Examples: 1. Comprehensive bibliography of Gandhi in French http://fr.wikibooks.org/wiki/Bibliographie_de_Gandhi
2. French translations of Russian authors: http://fr.wikisource.org/wiki/Discussion_Auteur:L%C3%A9on_Tolsto%C3%AF http://fr.wikisource.org/wiki/Discussion_Auteur:F%C3%A9dor_Mikha%C3%AFlovitc...
Regards,
Yann
Hello,
I started a proposal on the Strategy Wiki: http://strategy.wikimedia.org/wiki/Proposal:Building_a_database_of_all_books...
IMO this should be a join project between Openlibrary and Wikimedia. Both have an interest and a capacity to work on this.
Regards,
Yann
Yann Forget wrote:
I started a proposal on the Strategy Wiki: http://strategy.wikimedia.org/wiki/Proposal:Building_a_database_of_all_books...
IMO this should be a join project between Openlibrary and Wikimedia.
Again, I don't understand why. What exactly is missing in OpenLibrary? Why does it need to be a new, joint project?
The page says "There is currently no database of all books ever published freely available." But OpenLibrary is a project already working towards exactly that goal. It's not done yet, and its methods are not yet fully developed. But neither would your new "joint" project be, for a very long time.

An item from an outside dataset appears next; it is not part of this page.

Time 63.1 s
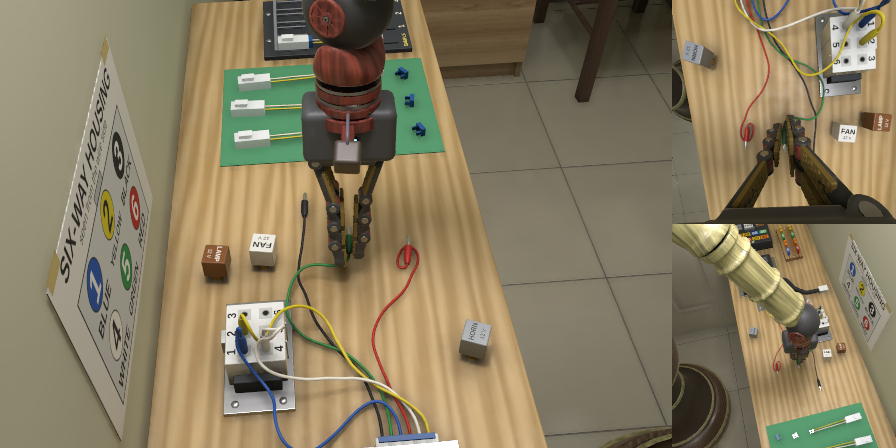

Wikipedia is also far from complete, far from containing "the sum of all human knowledge". But that doesn't create a need to start entirely new encyclopedia projects. It only means more contributors are needed in the existing Wikipedia.
Lars Aronsson wrote:
Yann Forget wrote:
I started a proposal on the Strategy Wiki: http://strategy.wikimedia.org/wiki/Proposal:Building_a_database_of_all_books...
IMO this should be a join project between Openlibrary and Wikimedia.
Again, I don't understand why. What exactly is missing in OpenLibrary? Why does it need to be a new, joint project?
The page says "There is currently no database of all books ever published freely available." But OpenLibrary is a project already working towards exactly that goal. It's not done yet, and its methods are not yet fully developed. But neither would your new "joint" project be, for a very long time.
Wikipedia is also far from complete, far from containing "the sum of all human knowledge". But that doesn't create a need to start entirely new encyclopedia projects. It only means more contributors are needed in the existing Wikipedia.
You just give again the same arguments, to which I have answered. Did you read my answer?